21. The kit according to claim 20, wherein the kit fuirther comprises at least one additional inhibitor selected from:

i) an inhibitor of the mutant receptor tyrosine kinase; and

ii) an MEK inhibitor

22. The kit according to claim 21, wherein the kit comprises an inhibitor of the mutant receptor tyrosine kinase.

23. The kit according to claim 21, wherein the kit comprises an MEK inhibitor.

24. The kit according to claim 21, wherein the kit comprises an inhibitor of the mutant receptor tyrosine kinase and an MEK inhibitor.

25. The kit according to claim 21, wherein the CDK4 inhibitor and the at least one additional inhibitor are present in a single formulation.
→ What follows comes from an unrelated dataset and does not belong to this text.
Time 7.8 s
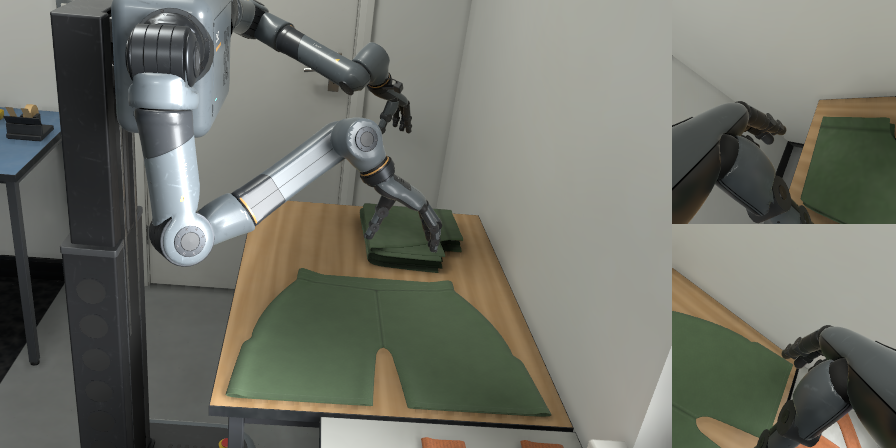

26. The kit according to claim 21, wherein the CDK4 inhibitor and the at least one additional inhibitor are present as separate formulations.

27. A system comprising:

a) a CDK4 inhibitor; and

b) at least one of:

i) a mutant receptor tyrosine kinase inhibitor; and

ii) an MEK inhibitor.

28. The system according to claim 27, wherein the system comprises a mutant receptor tyrosine kinase inhibitor.

29. The system according to claim 27, wherein the system comprises an MEK inhibitor.

30. The system according to claim 27, wherein the system comprises a mutant receptor tyrosine kinase inhibitor and an MEK inhibitor.